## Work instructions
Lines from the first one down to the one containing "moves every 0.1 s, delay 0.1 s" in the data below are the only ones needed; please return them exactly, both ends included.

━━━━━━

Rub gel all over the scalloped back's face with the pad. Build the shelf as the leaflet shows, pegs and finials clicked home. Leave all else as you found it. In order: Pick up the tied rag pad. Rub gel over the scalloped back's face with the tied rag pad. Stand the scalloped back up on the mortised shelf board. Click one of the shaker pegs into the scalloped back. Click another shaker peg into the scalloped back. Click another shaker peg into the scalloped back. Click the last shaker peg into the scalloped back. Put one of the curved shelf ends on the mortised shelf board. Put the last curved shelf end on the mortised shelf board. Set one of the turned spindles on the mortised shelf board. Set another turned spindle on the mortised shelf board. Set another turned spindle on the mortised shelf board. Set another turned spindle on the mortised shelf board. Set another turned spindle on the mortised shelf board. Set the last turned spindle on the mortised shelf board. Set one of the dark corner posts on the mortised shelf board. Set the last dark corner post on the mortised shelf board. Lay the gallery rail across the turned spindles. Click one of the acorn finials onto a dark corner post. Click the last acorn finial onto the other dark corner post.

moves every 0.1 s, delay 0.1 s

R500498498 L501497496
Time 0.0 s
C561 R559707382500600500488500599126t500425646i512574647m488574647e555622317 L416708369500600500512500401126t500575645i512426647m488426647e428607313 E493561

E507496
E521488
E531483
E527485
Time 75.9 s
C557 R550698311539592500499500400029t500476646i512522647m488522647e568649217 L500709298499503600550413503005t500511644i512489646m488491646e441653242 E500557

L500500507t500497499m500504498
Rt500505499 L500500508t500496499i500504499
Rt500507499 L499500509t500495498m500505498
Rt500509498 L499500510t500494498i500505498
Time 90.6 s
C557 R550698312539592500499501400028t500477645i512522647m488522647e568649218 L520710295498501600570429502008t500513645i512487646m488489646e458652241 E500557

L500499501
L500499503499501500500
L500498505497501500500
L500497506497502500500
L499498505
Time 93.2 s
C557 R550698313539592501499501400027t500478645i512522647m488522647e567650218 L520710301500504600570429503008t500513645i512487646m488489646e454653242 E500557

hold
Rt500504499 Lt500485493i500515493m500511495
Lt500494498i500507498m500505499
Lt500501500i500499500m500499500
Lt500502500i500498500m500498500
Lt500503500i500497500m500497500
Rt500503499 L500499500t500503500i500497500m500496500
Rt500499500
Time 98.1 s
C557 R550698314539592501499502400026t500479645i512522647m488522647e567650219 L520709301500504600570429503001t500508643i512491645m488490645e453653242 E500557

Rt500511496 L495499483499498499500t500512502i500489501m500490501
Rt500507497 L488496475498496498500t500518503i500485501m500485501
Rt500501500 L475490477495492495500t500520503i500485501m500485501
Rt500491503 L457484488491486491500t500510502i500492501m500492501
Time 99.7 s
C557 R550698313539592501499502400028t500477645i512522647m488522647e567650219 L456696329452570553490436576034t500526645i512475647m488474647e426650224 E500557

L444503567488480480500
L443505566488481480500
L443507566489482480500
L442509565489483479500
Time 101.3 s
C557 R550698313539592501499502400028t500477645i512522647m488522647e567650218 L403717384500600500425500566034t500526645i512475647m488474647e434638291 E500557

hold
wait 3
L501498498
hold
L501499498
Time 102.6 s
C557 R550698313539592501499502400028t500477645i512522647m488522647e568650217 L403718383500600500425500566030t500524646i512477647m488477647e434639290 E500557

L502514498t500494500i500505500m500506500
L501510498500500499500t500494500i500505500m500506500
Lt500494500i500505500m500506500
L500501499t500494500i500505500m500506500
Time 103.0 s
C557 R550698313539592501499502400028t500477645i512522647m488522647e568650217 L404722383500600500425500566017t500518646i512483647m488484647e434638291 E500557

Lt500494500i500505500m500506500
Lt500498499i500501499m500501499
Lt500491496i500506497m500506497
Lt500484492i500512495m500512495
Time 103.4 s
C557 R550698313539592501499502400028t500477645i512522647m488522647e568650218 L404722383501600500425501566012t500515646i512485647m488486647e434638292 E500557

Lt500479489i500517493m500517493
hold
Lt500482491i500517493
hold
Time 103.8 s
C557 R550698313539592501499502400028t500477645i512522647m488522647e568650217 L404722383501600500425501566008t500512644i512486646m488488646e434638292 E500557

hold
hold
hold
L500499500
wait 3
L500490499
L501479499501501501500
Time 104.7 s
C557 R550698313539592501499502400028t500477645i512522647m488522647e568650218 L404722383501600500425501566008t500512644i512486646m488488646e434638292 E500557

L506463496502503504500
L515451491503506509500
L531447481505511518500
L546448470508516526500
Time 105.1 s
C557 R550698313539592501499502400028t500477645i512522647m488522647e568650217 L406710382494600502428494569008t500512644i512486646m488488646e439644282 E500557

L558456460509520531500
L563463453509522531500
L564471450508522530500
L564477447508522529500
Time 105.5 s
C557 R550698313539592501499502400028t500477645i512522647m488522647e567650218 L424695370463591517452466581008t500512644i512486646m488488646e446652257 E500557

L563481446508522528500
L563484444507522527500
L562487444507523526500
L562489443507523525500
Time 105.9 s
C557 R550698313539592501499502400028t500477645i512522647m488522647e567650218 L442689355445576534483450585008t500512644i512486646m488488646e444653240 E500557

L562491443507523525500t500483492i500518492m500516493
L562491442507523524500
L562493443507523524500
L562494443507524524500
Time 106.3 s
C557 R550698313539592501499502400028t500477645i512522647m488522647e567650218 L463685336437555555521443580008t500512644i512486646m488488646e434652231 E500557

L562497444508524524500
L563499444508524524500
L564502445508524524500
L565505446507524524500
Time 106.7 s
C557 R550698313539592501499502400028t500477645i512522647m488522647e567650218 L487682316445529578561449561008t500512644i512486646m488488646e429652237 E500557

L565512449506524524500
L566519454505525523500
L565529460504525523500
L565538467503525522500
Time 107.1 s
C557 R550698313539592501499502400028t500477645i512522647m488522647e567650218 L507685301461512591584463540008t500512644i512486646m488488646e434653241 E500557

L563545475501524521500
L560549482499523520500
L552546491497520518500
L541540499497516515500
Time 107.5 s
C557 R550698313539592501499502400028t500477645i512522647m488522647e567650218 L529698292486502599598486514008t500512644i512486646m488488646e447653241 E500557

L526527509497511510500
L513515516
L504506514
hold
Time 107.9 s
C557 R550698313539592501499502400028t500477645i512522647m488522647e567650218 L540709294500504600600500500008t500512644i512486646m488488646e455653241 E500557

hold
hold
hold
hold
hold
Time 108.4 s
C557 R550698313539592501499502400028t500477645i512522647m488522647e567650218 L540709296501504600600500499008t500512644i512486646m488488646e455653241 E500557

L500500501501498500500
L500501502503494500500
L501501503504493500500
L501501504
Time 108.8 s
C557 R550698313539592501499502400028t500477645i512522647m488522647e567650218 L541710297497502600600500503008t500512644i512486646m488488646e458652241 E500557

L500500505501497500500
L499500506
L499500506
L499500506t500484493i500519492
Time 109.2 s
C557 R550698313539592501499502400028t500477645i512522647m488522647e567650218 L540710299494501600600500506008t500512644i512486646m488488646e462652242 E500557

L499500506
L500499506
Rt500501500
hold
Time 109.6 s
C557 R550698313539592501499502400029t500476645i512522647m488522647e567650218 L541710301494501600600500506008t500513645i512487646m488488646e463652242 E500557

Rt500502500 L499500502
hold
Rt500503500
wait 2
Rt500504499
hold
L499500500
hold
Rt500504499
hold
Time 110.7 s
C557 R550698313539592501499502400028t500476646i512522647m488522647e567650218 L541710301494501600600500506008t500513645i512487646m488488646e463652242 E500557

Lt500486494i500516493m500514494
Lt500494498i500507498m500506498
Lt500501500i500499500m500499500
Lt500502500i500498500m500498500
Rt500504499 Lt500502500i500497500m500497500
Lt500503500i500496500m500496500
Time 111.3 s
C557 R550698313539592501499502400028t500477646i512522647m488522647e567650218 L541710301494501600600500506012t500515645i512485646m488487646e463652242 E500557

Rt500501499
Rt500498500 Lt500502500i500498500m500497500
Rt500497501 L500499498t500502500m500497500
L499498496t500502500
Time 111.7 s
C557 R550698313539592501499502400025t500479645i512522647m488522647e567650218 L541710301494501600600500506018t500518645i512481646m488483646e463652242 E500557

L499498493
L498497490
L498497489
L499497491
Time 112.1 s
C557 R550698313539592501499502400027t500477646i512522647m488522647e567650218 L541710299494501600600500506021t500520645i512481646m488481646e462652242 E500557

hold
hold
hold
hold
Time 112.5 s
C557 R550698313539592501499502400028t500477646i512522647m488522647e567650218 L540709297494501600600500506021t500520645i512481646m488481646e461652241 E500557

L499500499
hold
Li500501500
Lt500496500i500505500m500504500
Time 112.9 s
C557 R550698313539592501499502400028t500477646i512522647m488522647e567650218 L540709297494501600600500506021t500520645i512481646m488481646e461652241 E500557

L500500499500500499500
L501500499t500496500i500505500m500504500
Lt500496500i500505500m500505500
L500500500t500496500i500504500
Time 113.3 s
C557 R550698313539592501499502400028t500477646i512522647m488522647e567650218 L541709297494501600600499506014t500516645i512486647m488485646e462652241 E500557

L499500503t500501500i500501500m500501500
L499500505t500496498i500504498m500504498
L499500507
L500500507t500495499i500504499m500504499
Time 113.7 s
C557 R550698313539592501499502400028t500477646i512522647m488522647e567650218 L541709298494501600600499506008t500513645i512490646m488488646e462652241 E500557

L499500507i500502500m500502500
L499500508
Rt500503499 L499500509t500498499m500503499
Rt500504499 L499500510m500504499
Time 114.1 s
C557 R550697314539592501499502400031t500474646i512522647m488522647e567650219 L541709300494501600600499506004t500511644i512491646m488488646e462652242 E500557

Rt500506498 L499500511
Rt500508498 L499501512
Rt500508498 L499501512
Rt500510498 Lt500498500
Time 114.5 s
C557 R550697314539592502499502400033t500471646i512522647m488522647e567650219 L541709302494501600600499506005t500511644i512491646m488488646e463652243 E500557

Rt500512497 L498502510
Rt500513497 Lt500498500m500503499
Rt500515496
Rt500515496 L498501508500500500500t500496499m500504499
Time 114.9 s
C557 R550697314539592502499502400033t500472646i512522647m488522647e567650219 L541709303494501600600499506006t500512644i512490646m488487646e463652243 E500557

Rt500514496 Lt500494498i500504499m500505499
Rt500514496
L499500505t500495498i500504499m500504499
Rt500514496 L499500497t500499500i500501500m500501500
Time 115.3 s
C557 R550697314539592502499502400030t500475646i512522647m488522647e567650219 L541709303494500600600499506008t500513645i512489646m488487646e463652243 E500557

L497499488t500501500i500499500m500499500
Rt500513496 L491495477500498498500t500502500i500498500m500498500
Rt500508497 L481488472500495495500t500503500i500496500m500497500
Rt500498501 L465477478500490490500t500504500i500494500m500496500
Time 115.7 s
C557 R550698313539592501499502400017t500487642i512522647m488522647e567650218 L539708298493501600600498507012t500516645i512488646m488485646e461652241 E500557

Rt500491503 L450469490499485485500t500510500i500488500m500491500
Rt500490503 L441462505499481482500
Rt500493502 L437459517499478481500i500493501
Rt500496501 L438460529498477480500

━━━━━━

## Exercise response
Rub gel all over the scalloped back's face with the pad. Build the shelf as the leaflet shows, pegs and finials clicked home. Leave all else as you found it. In order: Pick up the tied rag pad. Rub gel over the scalloped back's face with the tied rag pad. Stand the scalloped back up on the mortised shelf board. Click one of the shaker pegs into the scalloped back. Click another shaker peg into the scalloped back. Click another shaker peg into the scalloped back. Click the last shaker peg into the scalloped back. Put one of the curved shelf ends on the mortised shelf board. Put the last curved shelf end on the mortised shelf board. Set one of the turned spindles on the mortised shelf board. Set another turned spindle on the mortised shelf board. Set another turned spindle on the mortised shelf board. Set another turned spindle on the mortised shelf board. Set another turned spindle on the mortised shelf board. Set the last turned spindle on the mortised shelf board. Set one of the dark corner posts on the mortised shelf board. Set the last dark corner post on the mortised shelf board. Lay the gallery rail across the turned spindles. Click one of the acorn finials onto a dark corner post. Click the last acorn finial onto the other dark corner post.

moves every 0.1 s, delay 0.1 s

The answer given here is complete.